I have a PostgreSQL table with ~millions of rows (timestamp, event, distinct_id, properties) where I want to
- filter based on
event(low cardinality) andtimestamp, - and group by
date_trunc('week', timestamp)anddistinct_id(high cardinality)
I have already squeezed the performance of COUNT(*) ... GROUP BY week queries, specifically these ones:
SELECT
date_trunc('week', timestamp) AS "timestamp"
, count(*) AS "count"
FROM telemetry_events
WHERE (
(event = 'view load' OR event = 'view:loaded')
AND timestamp >= timestamp with time zone '2022-01-02 00:00:00.000Z'
)
GROUP BY
date_trunc('week', timestamp)
ORDER BY
date_trunc('week', timestamp) ASC
;
by creating two indexes:
CREATE INDEX idx_timestamp ON public.telemetry_events USING btree ("timestamp")
CREATE INDEX telemetry_events_event_timestamp_idx ON public.telemetry_events USING btree (event, "timestamp")
The current execution time is under 7 seconds, which I find excellent (at least for now). This is the EXPLAIN ANALYZE:
GroupAggregate (cost=83849.24..87478.16 rows=181418 width=16) (actual time=6971.824..6989.712 rows=21 loops=1)
Group Key: (date_trunc('week'::text, "timestamp"))
-> Sort (cost=83849.24..84302.97 rows=181493 width=8) (actual time=6971.735..6978.683 rows=116425 loops=1)
Sort Key: (date_trunc('week'::text, "timestamp"))
Sort Method: quicksort Memory: 8189kB
-> Index Only Scan using telemetry_events_event_timestamp_idx on telemetry_events (cost=0.43..67996.23 rows=181493 width=8) (actual time=6507.580..6906.571 rows=116425 loops=1)
Index Cond: ("timestamp" >= '2022-01-02 00:00:00+00'::timestamp with time zone)
Filter: (((event)::text = 'view load'::text) OR ((event)::text = 'view:loaded'::text))

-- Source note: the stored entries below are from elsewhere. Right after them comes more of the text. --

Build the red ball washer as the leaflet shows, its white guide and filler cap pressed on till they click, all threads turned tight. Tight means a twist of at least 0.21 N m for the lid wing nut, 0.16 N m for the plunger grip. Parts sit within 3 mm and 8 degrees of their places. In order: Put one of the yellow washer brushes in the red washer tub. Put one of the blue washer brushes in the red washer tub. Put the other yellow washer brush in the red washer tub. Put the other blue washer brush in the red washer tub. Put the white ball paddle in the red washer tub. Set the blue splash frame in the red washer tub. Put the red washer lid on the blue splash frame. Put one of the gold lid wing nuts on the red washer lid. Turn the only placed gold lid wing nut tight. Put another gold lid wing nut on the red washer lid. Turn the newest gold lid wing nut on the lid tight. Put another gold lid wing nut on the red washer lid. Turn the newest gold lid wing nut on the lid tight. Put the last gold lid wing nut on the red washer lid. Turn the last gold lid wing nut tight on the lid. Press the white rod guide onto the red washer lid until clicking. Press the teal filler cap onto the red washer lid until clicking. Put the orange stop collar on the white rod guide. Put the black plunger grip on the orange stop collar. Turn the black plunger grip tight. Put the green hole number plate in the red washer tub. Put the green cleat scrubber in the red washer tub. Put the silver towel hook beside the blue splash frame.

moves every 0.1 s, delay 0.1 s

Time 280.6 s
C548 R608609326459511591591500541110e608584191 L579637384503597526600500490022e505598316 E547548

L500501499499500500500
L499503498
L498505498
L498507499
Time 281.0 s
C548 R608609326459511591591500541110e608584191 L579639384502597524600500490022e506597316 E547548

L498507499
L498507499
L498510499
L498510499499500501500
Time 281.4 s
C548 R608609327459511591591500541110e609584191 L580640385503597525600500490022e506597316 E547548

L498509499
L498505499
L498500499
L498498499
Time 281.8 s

Rows Removed by Filter: 639794
Heap Fetches: 0
Planning Time: 1.873 ms
Execution Time: 6989.778 ms
However, if I add my high cardinality distinct_id to the GROUP BY, the queries are much slower (45 to 70 seconds):
SELECT
date_trunc('week', timestamp) AS "timestamp"
, distinct_id
, count(*) AS "count"
FROM telemetry_events
WHERE (
(event = 'view load' OR event = 'view:loaded')
AND timestamp >= timestamp with time zone '2022-01-02 00:00:00.000Z'
)
GROUP BY (
date_trunc('week', timestamp)
, distinct_id
)
ORDER BY
date_trunc('week', timestamp) ASC
;
This is the EXPLAIN ANALYZE:
Finalize GroupAggregate (cost=88115.68..110676.54 rows=181418 width=52) (actual time=71956.298..72028.293 rows=1326 loops=1)
Group Key: (date_trunc('week'::text, "timestamp")), distinct_id
-> Gather Merge (cost=88115.68..107274.48 rows=151244 width=52) (actual time=71956.254..72027.304 rows=2526 loops=1)
Workers Planned: 2
Workers Launched: 2
-> Partial GroupAggregate (cost=87115.65..88817.15 rows=75622 width=52) (actual time=71740.225..71758.172 rows=842 loops=3)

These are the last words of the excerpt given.